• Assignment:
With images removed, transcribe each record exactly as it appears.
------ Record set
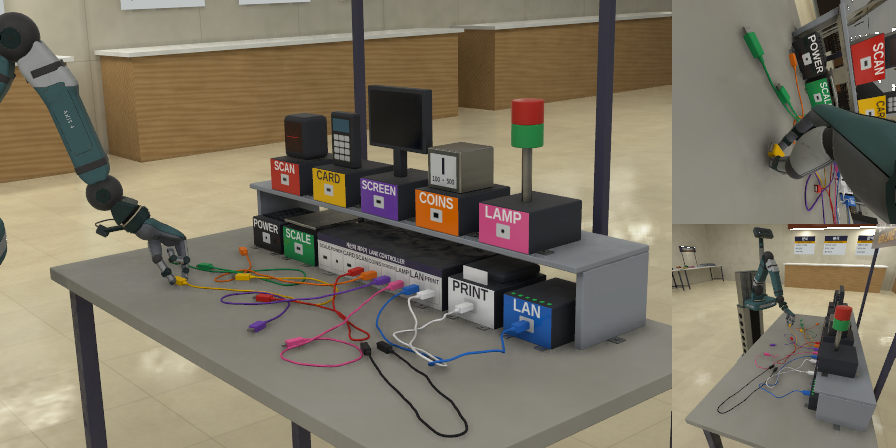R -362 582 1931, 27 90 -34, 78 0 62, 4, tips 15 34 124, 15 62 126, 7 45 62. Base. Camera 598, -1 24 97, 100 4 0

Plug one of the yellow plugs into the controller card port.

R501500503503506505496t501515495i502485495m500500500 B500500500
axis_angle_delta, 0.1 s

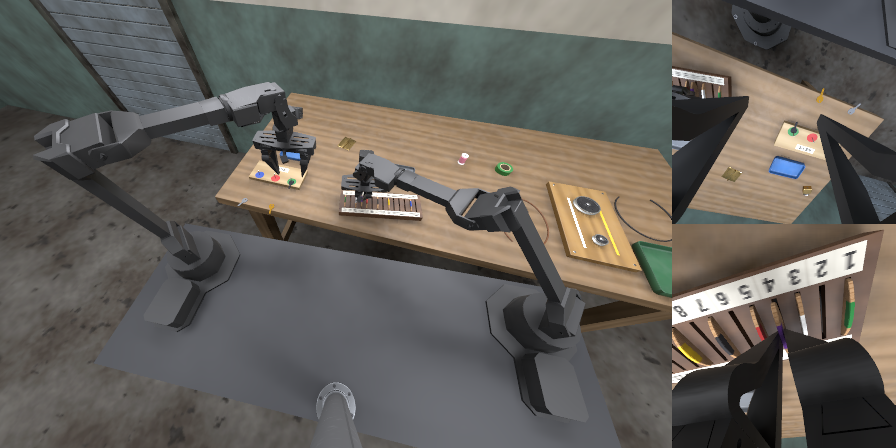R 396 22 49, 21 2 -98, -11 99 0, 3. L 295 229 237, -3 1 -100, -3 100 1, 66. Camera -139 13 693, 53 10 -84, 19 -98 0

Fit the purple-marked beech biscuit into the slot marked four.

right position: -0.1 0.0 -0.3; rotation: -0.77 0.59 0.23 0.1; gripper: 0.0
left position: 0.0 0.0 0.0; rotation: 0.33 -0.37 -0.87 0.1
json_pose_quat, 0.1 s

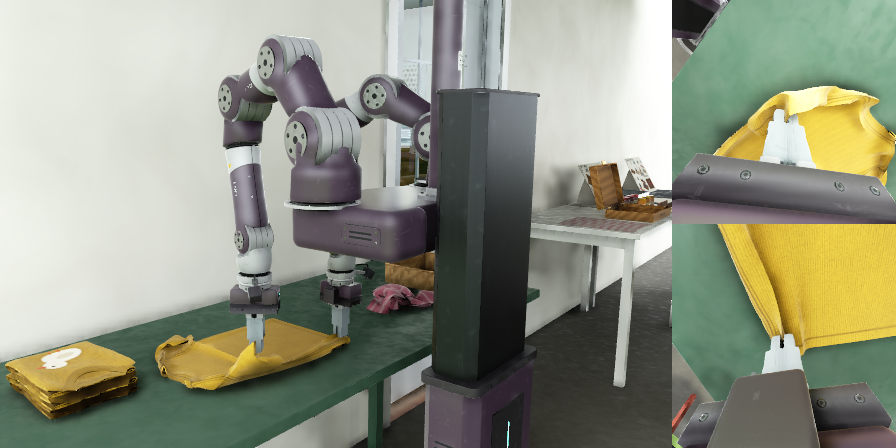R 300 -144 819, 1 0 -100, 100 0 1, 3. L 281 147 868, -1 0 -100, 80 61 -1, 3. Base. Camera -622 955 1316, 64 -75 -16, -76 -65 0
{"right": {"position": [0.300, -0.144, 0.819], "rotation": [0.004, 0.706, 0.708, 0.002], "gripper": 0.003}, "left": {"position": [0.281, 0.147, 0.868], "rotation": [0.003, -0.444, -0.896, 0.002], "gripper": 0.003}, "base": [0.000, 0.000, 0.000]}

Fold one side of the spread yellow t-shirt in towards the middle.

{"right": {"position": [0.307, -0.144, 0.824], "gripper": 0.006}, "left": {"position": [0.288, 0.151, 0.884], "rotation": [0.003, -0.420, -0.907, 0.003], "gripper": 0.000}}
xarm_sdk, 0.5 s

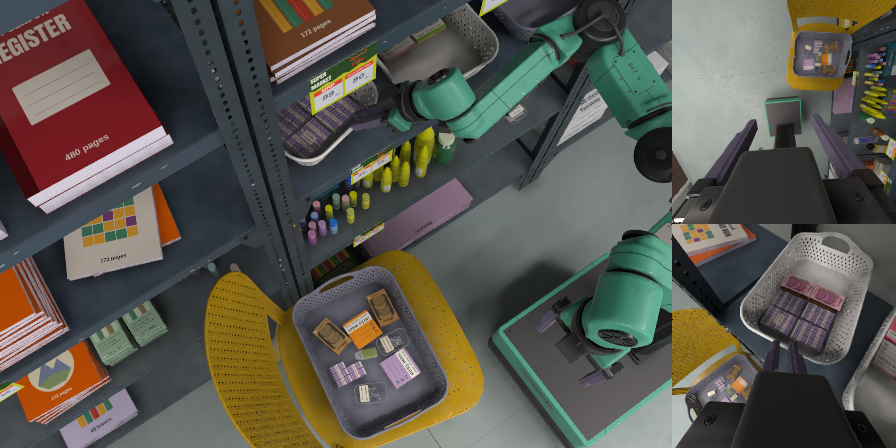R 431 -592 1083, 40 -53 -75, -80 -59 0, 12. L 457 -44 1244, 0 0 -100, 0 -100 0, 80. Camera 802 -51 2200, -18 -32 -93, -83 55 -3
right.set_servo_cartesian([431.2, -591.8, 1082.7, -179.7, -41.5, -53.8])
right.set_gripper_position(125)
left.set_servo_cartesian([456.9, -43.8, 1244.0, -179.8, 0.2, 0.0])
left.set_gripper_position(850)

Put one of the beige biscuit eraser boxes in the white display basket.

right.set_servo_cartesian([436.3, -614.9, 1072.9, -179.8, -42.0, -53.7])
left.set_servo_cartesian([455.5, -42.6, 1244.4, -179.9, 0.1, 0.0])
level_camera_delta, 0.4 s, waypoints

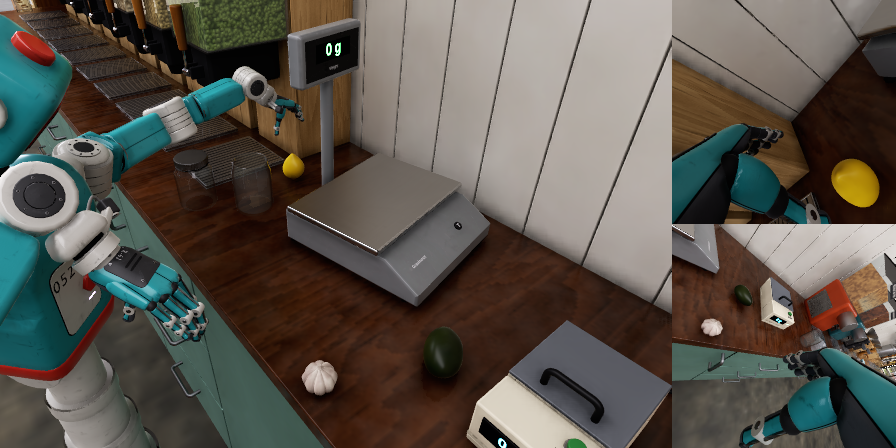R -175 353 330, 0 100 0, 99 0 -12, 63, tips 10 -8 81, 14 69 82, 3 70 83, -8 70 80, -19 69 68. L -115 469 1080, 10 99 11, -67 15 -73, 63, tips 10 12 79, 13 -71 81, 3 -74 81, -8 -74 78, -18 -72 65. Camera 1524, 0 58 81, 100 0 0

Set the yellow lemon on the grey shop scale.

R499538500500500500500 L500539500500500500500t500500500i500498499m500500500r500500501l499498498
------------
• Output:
R -362 582 1931, 27 90 -34, 78 0 62, 4, tips 15 34 124, 15 62 126, 7 45 62. Base. Camera 598, -1 24 97, 100 4 0

Plug one of the yellow plugs into the controller card port.

R501500503503506505496t501515495i502485495m500500500 B500500500
axis_angle_delta, 0.1 s

R 396 22 49, 21 2 -98, -11 99 0, 3. L 295 229 237, -3 1 -100, -3 100 1, 66. Camera -139 13 693, 53 10 -84, 19 -98 0

Fit the purple-marked beech biscuit into the slot marked four.

right position: -0.1 0.0 -0.3; rotation: -0.77 0.59 0.23 0.1; gripper: 0.0
left position: 0.0 0.0 0.0; rotation: 0.33 -0.37 -0.87 0.1
json_pose_quat, 0.1 s

R 300 -144 819, 1 0 -100, 100 0 1, 3. L 281 147 868, -1 0 -100, 80 61 -1, 3. Base. Camera -622 955 1316, 64 -75 -16, -76 -65 0
{"right": {"position": [0.300, -0.144, 0.819], "rotation": [0.004, 0.706, 0.708, 0.002], "gripper": 0.003}, "left": {"position": [0.281, 0.147, 0.868], "rotation": [0.003, -0.444, -0.896, 0.002], "gripper": 0.003}, "base": [0.000, 0.000, 0.000]}

Fold one side of the spread yellow t-shirt in towards the middle.

{"right": {"position": [0.307, -0.144, 0.824], "gripper": 0.006}, "left": {"position": [0.288, 0.151, 0.884], "rotation": [0.003, -0.420, -0.907, 0.003], "gripper": 0.000}}
xarm_sdk, 0.5 s

R 431 -592 1083, 40 -53 -75, -80 -59 0, 12. L 457 -44 1244, 0 0 -100, 0 -100 0, 80. Camera 802 -51 2200, -18 -32 -93, -83 55 -3
right.set_servo_cartesian([431.2, -591.8, 1082.7, -179.7, -41.5, -53.8])
right.set_gripper_position(125)
left.set_servo_cartesian([456.9, -43.8, 1244.0, -179.8, 0.2, 0.0])
left.set_gripper_position(850)

Put one of the beige biscuit eraser boxes in the white display basket.

right.set_servo_cartesian([436.3, -614.9, 1072.9, -179.8, -42.0, -53.7])
left.set_servo_cartesian([455.5, -42.6, 1244.4, -179.9, 0.1, 0.0])
level_camera_delta, 0.4 s, waypoints

R -175 353 330, 0 100 0, 99 0 -12, 63, tips 10 -8 81, 14 69 82, 3 70 83, -8 70 80, -19 69 68. L -115 469 1080, 10 99 11, -67 15 -73, 63, tips 10 12 79, 13 -71 81, 3 -74 81, -8 -74 78, -18 -72 65. Camera 1524, 0 58 81, 100 0 0

Set the yellow lemon on the grey shop scale.

R499538500500500500500 L500539500500500500500t500500500i500498499m500500500r500500501l499498498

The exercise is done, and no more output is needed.